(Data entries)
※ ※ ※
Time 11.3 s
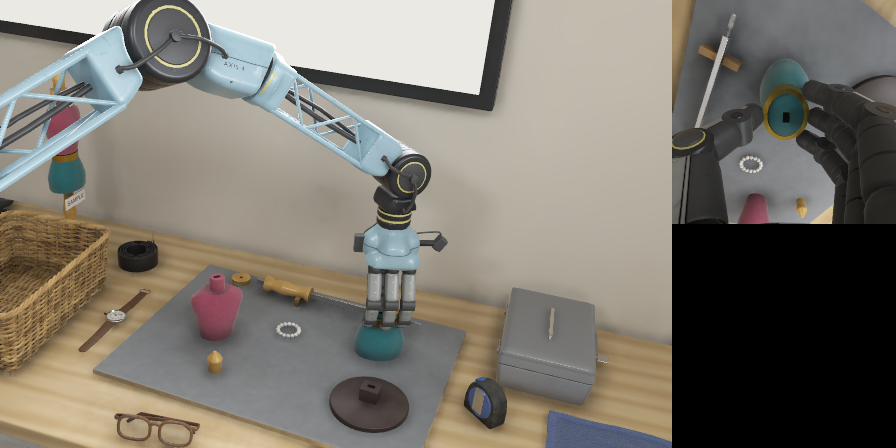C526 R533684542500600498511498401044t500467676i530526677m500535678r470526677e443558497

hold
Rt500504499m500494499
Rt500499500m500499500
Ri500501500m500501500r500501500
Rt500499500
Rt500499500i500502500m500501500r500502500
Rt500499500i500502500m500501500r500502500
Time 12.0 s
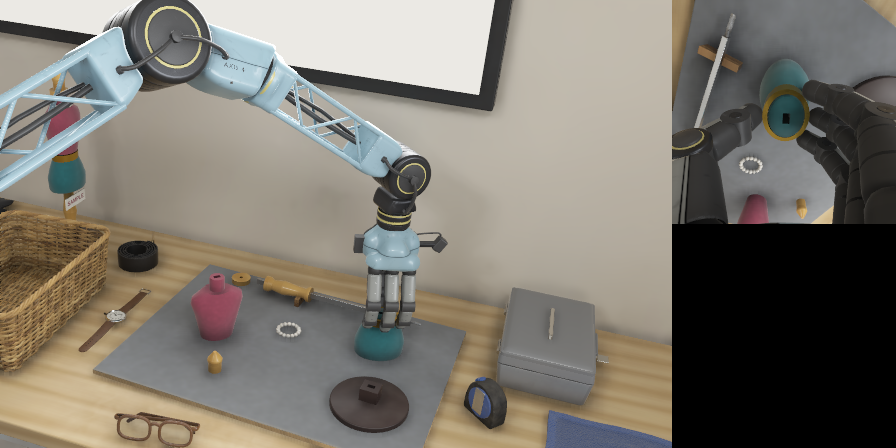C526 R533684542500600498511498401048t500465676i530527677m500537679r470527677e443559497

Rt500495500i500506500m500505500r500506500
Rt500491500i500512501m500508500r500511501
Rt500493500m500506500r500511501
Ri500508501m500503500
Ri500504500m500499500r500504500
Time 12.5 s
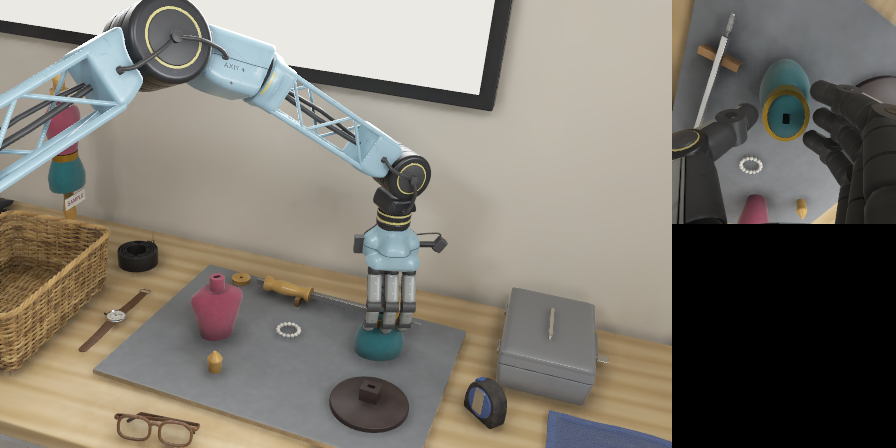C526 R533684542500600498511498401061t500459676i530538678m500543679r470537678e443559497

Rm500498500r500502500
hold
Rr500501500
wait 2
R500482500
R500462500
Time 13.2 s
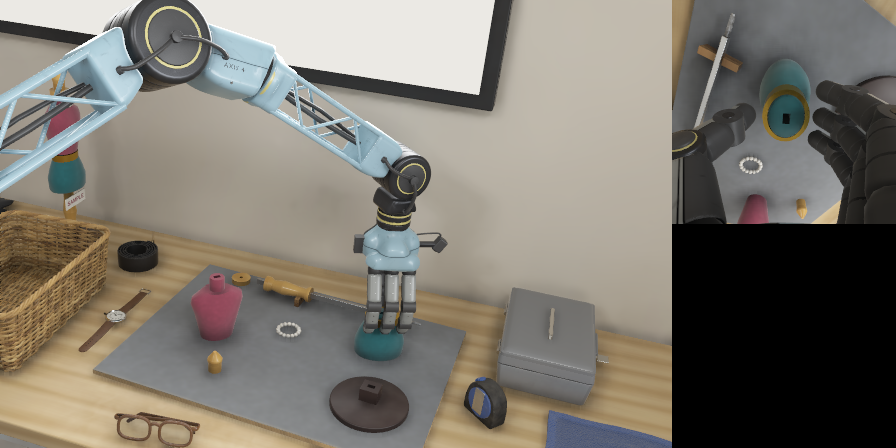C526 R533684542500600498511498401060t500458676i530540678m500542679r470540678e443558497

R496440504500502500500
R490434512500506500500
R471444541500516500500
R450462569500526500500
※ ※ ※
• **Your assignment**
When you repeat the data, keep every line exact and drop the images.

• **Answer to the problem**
Time 11.3 s
C526 R533684542500600498511498401044t500467676i530526677m500535678r470526677e443558497

hold
Rt500504499m500494499
Rt500499500m500499500
Ri500501500m500501500r500501500
Rt500499500
Rt500499500i500502500m500501500r500502500
Rt500499500i500502500m500501500r500502500
Time 12.0 s
C526 R533684542500600498511498401048t500465676i530527677m500537679r470527677e443559497

Rt500495500i500506500m500505500r500506500
Rt500491500i500512501m500508500r500511501
Rt500493500m500506500r500511501
Ri500508501m500503500
Ri500504500m500499500r500504500
Time 12.5 s
C526 R533684542500600498511498401061t500459676i530538678m500543679r470537678e443559497

Rm500498500r500502500
hold
Rr500501500
wait 2
R500482500
R500462500
Time 13.2 s
C526 R533684542500600498511498401060t500458676i530540678m500542679r470540678e443558497

R496440504500502500500
R490434512500506500500
R471444541500516500500
R450462569500526500500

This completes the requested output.